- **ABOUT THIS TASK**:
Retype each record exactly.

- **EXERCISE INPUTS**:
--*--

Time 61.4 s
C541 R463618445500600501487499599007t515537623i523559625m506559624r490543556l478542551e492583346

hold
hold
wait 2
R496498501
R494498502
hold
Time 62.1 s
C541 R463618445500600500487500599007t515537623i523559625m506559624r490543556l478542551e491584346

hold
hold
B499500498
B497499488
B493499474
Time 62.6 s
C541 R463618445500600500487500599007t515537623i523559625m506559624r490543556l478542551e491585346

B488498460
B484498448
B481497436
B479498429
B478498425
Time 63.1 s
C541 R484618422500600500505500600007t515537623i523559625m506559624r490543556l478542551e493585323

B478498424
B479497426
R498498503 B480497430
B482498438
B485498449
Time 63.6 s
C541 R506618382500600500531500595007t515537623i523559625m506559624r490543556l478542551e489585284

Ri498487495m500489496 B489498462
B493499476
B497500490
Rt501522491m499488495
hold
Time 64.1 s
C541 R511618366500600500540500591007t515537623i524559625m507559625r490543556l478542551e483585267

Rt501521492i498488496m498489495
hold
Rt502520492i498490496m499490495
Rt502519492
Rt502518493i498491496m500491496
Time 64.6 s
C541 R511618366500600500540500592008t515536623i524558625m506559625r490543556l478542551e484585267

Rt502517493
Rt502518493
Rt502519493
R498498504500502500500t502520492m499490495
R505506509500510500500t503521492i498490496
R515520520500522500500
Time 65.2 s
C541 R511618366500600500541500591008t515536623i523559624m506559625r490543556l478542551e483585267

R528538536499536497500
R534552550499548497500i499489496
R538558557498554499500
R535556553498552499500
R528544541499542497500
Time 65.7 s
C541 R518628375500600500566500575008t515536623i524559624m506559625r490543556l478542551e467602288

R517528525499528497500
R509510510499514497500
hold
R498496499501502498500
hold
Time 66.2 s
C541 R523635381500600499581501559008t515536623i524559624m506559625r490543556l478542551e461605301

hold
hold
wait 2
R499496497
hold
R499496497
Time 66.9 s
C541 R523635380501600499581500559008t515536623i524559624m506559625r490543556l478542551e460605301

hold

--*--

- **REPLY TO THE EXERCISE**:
Time 61.4 s
C541 R463618445500600501487499599007t515537623i523559625m506559624r490543556l478542551e492583346

hold
hold
wait 2
R496498501
R494498502
hold
Time 62.1 s
C541 R463618445500600500487500599007t515537623i523559625m506559624r490543556l478542551e491584346

hold
hold
B499500498
B497499488
B493499474
Time 62.6 s
C541 R463618445500600500487500599007t515537623i523559625m506559624r490543556l478542551e491585346

B488498460
B484498448
B481497436
B479498429
B478498425
Time 63.1 s
C541 R484618422500600500505500600007t515537623i523559625m506559624r490543556l478542551e493585323

B478498424
B479497426
R498498503 B480497430
B482498438
B485498449
Time 63.6 s
C541 R506618382500600500531500595007t515537623i523559625m506559624r490543556l478542551e489585284

Ri498487495m500489496 B489498462
B493499476
B497500490
Rt501522491m499488495
hold
Time 64.1 s
C541 R511618366500600500540500591007t515537623i524559625m507559625r490543556l478542551e483585267

Rt501521492i498488496m498489495
hold
Rt502520492i498490496m499490495
Rt502519492
Rt502518493i498491496m500491496
Time 64.6 s
C541 R511618366500600500540500592008t515536623i524558625m506559625r490543556l478542551e484585267

Rt502517493
Rt502518493
Rt502519493
R498498504500502500500t502520492m499490495
R505506509500510500500t503521492i498490496
R515520520500522500500
Time 65.2 s
C541 R511618366500600500541500591008t515536623i523559624m506559625r490543556l478542551e483585267

R528538536499536497500
R534552550499548497500i499489496
R538558557498554499500
R535556553498552499500
R528544541499542497500
Time 65.7 s
C541 R518628375500600500566500575008t515536623i524559624m506559625r490543556l478542551e467602288

R517528525499528497500
R509510510499514497500
hold
R498496499501502498500
hold
Time 66.2 s
C541 R523635381500600499581501559008t515536623i524559624m506559625r490543556l478542551e461605301

hold
hold
wait 2
R499496497
hold
R499496497
Time 66.9 s
C541 R523635380501600499581500559008t515536623i524559624m506559625r490543556l478542551e460605301

hold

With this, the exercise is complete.